Safe concurrency in D

This package implements `@safe` easy sharing of mutable data between threads without having
to cast from shared and lock/unlock a mutex. It does so by using `scope` and
[DIP1000](https://github.com/dlang/DIPs/blob/master/DIPs/DIP1000.md). It was inspired by
Rust's [std::sync::Mutex](https://doc.rust-lang.org/1.21.0/std/sync/struct.Mutex.html).
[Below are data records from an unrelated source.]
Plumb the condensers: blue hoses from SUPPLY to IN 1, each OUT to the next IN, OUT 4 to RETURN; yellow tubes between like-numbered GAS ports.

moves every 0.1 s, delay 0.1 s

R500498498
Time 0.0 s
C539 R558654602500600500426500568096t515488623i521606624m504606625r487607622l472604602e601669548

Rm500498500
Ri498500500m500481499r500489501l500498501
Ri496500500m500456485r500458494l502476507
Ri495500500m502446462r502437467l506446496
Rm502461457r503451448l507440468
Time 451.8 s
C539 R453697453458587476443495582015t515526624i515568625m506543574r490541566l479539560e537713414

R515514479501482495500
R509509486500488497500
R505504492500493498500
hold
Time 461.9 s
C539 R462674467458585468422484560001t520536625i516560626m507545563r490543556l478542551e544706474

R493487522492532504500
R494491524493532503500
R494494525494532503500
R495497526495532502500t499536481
The main type is `Exclusive!T` which is safely shareable between
threads even if T is not `immutable` or `shared`. To create one, call
one of `gcExclusive` or `rcExclusive` with the parameters to the
constructor to create a type T. Passing an already created T would not
be safe since references to it or its internal data might exist
elsewhere.

As the names indicate, `gcExclusive` allocates on the GC heap, whereas `rcExclusive` uses
`RefCounted` from [automem](https://github.com/atilaneves/automem). This works automatically
if automem can be imported, which is always the case when automem is listed as a DUB
dependency.

To actually get access to the protected value, use `.lock()` (`borrow`
exists as an alias) to get exclusive access for the current block of
code.

An example (notice that `main` is `@safe`):

```d
import fearless;

struct Foo {
int i;
}

int* gEvilInt;

void main() @safe {

// create an instance of Exclusive!Foo allocated on the GC heap
auto foo = gcExclusive!Foo(42);
// from now the value inside `foo` can only be used by calling `lock`

{
int* oldIntPtr; // only here to demonstrate scopes, see below
auto xfoo = foo.lock(); // get exclusive access to the data (this locks a mutex)

safeWriteln("i: ", xfoo.i);
xfoo.i = 1;
safeWriteln("i: ", xfoo.i);

// can't escape to a global
static assert(!__traits(compiles, gEvilInt = &xfoo.i));

// ok to assign to a local that lives less
int* intPtr;
static assert(__traits(compiles, intPtr = &xfoo.i));

// not ok to assign to a local that lives longer
static assert(!__traits(compiles, oldIntPtr = &xfoo.i));
}

// Demonstrate sending to another thread and mutating
auto tid = spawn(&func, thisTid);
tid.send(foo);
receiveOnly!Ended;
safeWriteln("i: ", foo.lock.i);
}

struct Ended{}

void func(Tid tid) @safe {
receive(
// ref Exclusive!Foo doesn't compile, use pointer instead
(Exclusive!Foo* m) {
auto xfoo = m.lock;
xfoo.i++;
},
);

tid.send(Ended());
}

void safeWriteln(A...)(auto ref A args) { // for some reason the writelns here are all @system
import std.stdio: writeln;
import std.functional: forward;
() @trusted { writeln(forward!args); }();
}

```

This program prints:

```
i: 42
i: 1
i: 2
```

Please consult the examples directory and/or unit tests for more.